先住民族クラフトショップ『ミドルズ』の地球暦案内人・柴田信之さんにお話を伺いました。


___m. お店には様々なグッズがありますね。

 先住民に関するクラフトショップをやっています。
 先住民って、「その土地にもともと住んでいた人たち」という意味合いを強く持っているんですが、追い出されてしまった民族のこと。日本でいえばアイヌの人たちとか。そういう人たちの手作り品を紹介したり販売したりしています。それから、先住民の人が来たときのセレモニーのお手伝いなんかもさせてもらっています。


___r. 置いてある手作り品は「必要な人の所にしか行かない!」って主張しているようにみえますね。

 そうなんです、でも商品のエネルギーが強すぎて、お店の中にいられないって人もいるんですよw
 お客さんとお話して、共通点があったり「そういう世界もあるんですねー」って分かりあえたりして、世界感が繋がって行くんだよね。 
 

___m.  そうして感じてくれる方々は、先住民族について予備知識があるのでしょうか?

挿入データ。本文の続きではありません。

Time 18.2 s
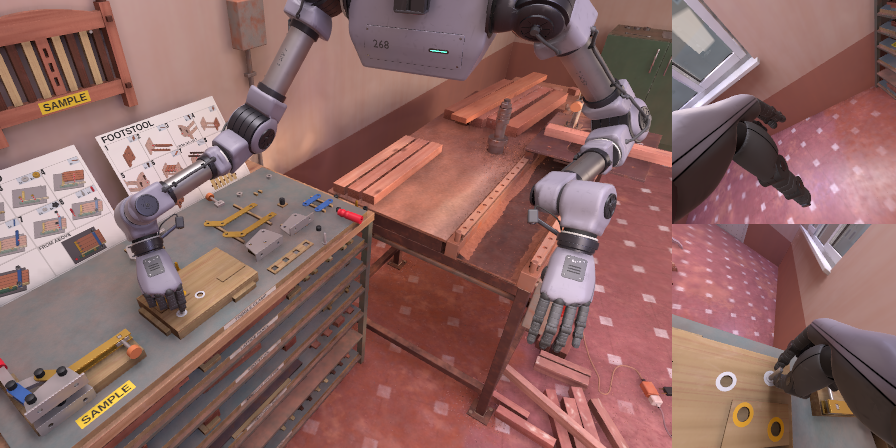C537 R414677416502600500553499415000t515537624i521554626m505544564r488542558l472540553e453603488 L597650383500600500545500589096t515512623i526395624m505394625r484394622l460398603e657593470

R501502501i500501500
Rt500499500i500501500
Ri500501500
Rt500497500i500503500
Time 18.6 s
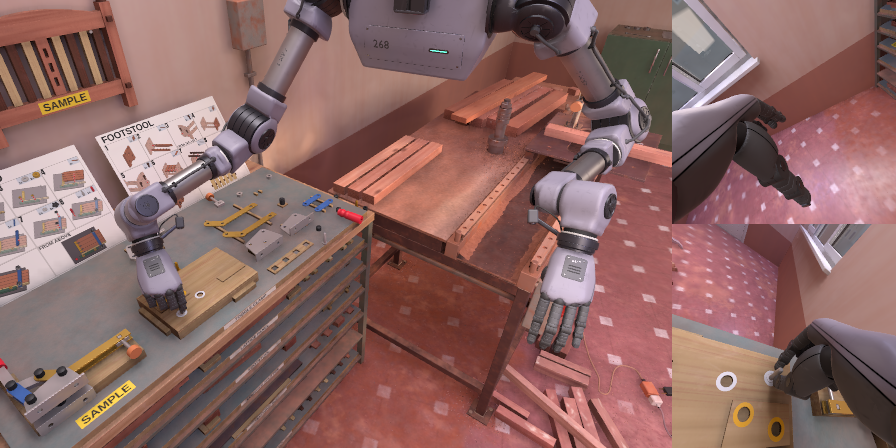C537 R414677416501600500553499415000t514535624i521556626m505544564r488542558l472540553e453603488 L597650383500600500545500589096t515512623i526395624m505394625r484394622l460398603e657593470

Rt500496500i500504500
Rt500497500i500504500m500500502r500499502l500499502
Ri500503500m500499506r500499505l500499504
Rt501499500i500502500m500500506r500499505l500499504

 あー、二種類いますね。予備知識があってホッとする方と、まったく興味がなかったけど「足りなかったと思っていたのはこの感じ!」みたいな方もいます。特に『地球暦』に関してはそうでうすね。




『地球暦』


___m. 地球暦』を扱うきっかけは、やはり先住民族の文化が背景にあったのでしょうか?

 いや、これはちょっとルートが違うんです。
 使い始めたのは今から3年前くらいなんです。鎌倉って観光地なので、狭い間隔に個性的なお店がたくさんあるんですよね。そのオーナーさん達もやはり個性的な人が多くてそれぞれにすごい光を放っているんだけど「もうちょっと何かを一緒にやるタイミングがあったらもっと面白いことが出来るんじゃないかな?」って。普段から仲良しだけど、それぞれにやりたい事があってそれぞれにやっているから、何かの節目にみんなが『合う』って大事なんじゃないかって思ったんだよね。「でも、どうやったら足並みがそろうんだろう?」って、みんなで話していたんだ。
 そしたらその中の一人が「みんなで同じ暦を使ったらいいんじゃない?」って。その時にどの暦を使おうか提案された暦が『地球暦』だったんです。それで、『地球暦』をつかって「二至二分(夏至、冬至、春分、秋分のこと)」を1年間の中で最低限意識したい4点にし祭りを開こうということになったんです。
 何かしようと『地球暦』でみると、1年を360度の丸で表現されていて、4分割すると一つのイベントの間が90度づつになる。円の中の90度って意外と早く来るんですよね。そうすると、仲間達が常に次の起点(イベント)に向けて気持ちをそろえて段取りして、というのを3年くらい続けると足並がそろってくるんです。
 なので、ツールとして『地球暦』を導入したんですが、これはもう少し皆が知っていて欲しいなと思うようになったんです。今は仲間内で始めたけれど、これを家族、教室、町という単位で共有しながら動くと面白いんじゃないかと感じたので、最近は地球暦広める活動をやり始めています。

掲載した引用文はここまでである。